« Ma fille » : revue de Berlin

Un drame magnifiquement interprété et réalisé par Laura Bispuri est en compétition à Berlin

Réal. Laura Bispuri. Italie/Allemagne/Suisse. 2018. 100 minutes

Deux mères, la mère biologique et la mère adoptive, se battent pour gagner l'affection de leur fille de 10 ans au cours d'un été sarde chargé d'émotions, dans ce drame magnifiquement interprété et réalisé. Après le premier long métrage de la réalisatrice italienne Laura Bispuri en 2015Vierge jurée, qui a également participé à la compétition de la Berlinale,Ma fillepropose une autre histoire, bien que très différente, de la découverte de soi féminine. Mené par deux performances fabuleusement vitales des stars italiennes Valeria Golino et Alba Rohrwacher, il devrait certainement attirer d'autres félicitations du festival.

Bispuri et ses actrices offrent une étude saisissante de contrastes

Bispuri signale son approche robuste dès le départ, avec une séquence qui suit la jeune Vittoria (la nouvelle venue voleuse de scène Sara Casu), alors qu'elle surveille délibérément certaines festivités sur la plage. Une caméra mobile suit la jeune fille alors qu'elle entre dans un rodéo et, marchant entre les étals, interrompt un couple en train de faire l'amour debout en plein jour. Vittoria part rapidement et retrouve sa mère, Tina (Golino), qui – de manière un peu plus conventionnelle – achète de la barbe à papa. Il est immédiatement évident que la ressemblance de la jeune fille aux cheveux roux n'est pas avec la belle et pleine de silhouette Tina, mais avec la maigre blonde fraise Angelica (Rohrwacher), qui ajuste son tube mini derrière elle, ivre.

Bispuri et sa co-scénariste Francesca Manieri évitent de faire un mystère de leur scénario. Il est vite établi qu'Angelica est la mère biologique de Vittoria, qui vit dans une ferme délabrée au cœur de la campagne.
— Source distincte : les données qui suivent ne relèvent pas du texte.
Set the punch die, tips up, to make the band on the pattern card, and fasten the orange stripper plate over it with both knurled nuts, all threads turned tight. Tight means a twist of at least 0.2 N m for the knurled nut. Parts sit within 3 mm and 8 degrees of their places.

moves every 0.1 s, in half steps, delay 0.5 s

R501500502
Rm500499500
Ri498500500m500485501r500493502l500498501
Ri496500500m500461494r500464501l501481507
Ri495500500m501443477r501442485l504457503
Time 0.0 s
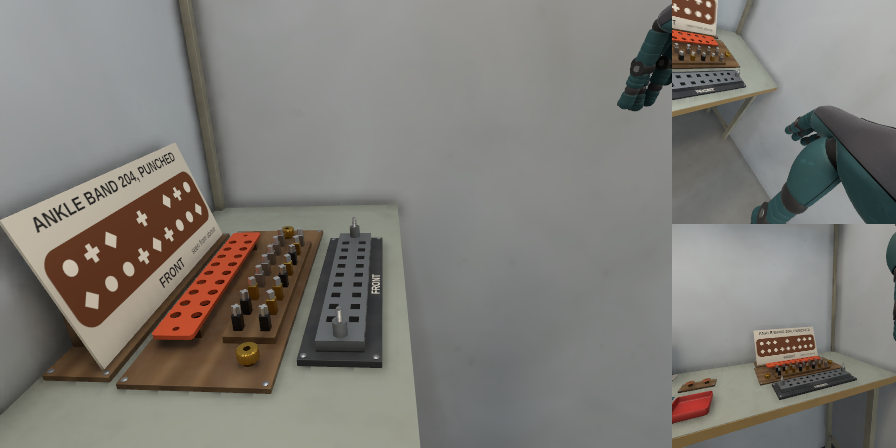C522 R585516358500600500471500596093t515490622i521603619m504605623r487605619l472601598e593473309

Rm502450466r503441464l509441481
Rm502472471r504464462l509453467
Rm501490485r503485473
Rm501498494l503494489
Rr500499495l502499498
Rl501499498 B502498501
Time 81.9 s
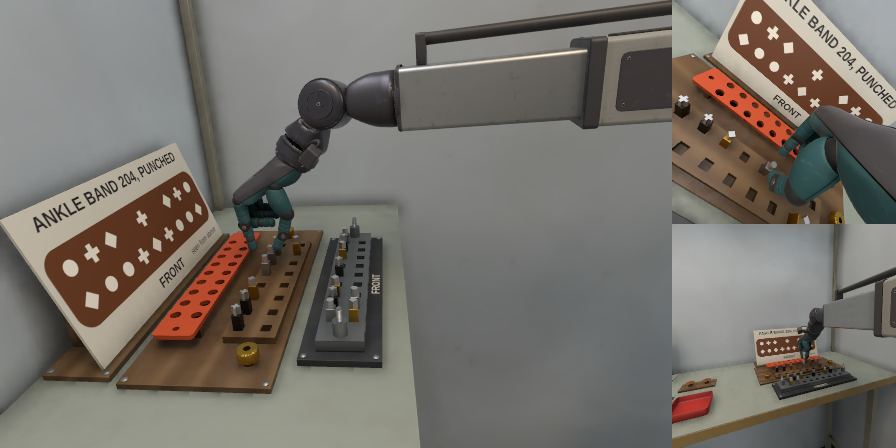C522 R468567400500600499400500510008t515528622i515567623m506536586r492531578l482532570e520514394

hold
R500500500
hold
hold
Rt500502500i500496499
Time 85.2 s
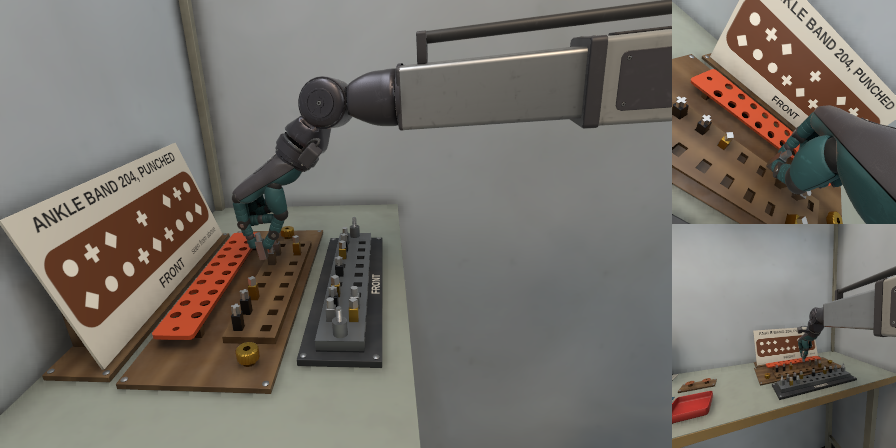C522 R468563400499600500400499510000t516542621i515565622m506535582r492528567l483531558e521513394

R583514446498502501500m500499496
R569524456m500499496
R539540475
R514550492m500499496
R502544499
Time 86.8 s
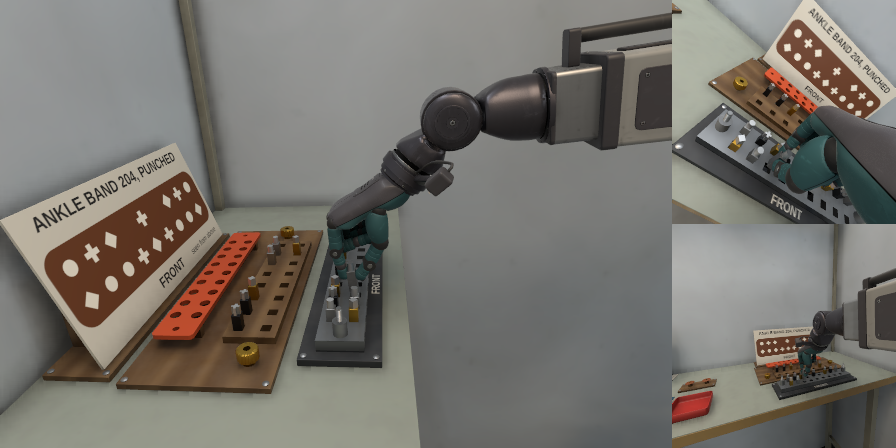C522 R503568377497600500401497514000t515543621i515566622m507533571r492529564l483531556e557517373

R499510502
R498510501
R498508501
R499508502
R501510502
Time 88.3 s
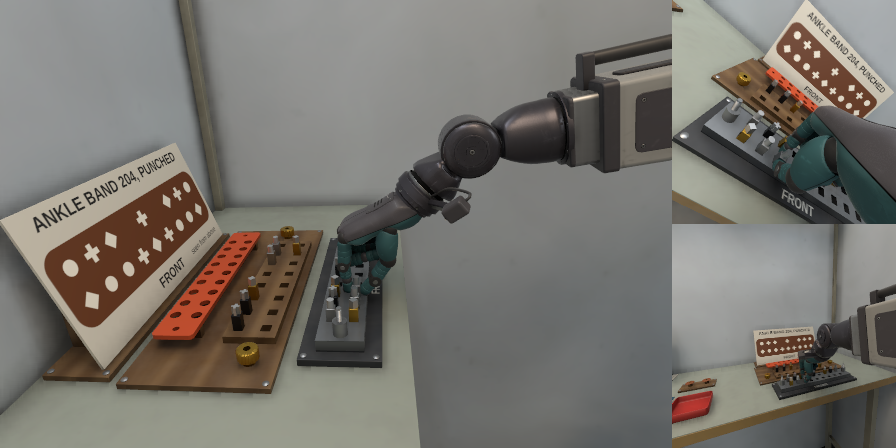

Tina visite occasionnellement la ferme pour nettoyer et apporter des provisions ; quand elle et son mari Umberto (Michele Carboni) conviennent que « nous avons toujours fait ce que nous pouvions », il est clair qu'il s'agissait d'un accord informel et pragmatique entre l'amateur de plaisir habituellement ivre et un couple désirant un enfant. Et ça marche très bien.

Cela change lorsqu'Angelica annonce qu'elle est expulsée et demande à rencontrer sa fille, une seule fois, avant son départ pour la ville. Tina accepte, pas préparée au fait que la solitaire Vittoria deviendra fascinée par l'étrange créature devant elle.

Bispuri et ses actrices offrent une étude saisissante des contrastes. Tina va régulièrement à l'église et prend soin de sa famille tout en travaillant dans une pêcherie ; Golino lui donne une qualité stable et terreuse. Dans une performance glorieusement grossière, très éloignée de la « vierge jurée » du film précédent de Bispuri, Rohrwacher rend Angelica aussi scandaleuse qu'elle peut l'être sans perdre notre sympathie. Lorsqu'elle n'est pas à la ferme pour réprimander ses animaux de manière comique ou pour narguer un marchand de chevaux local (Udo Kier), elle est une vendeuse de bar – constamment à la recherche de sexe et de boissons gratuites. Pourtant, contrairement à Tina, elle a un sens du plaisir qui peut être adapté à l'enfant, et son itinéraire d'escalade, de natation et de danse sur de la pop italienne ringarde fait bientôt sortir la fille de sa coquille.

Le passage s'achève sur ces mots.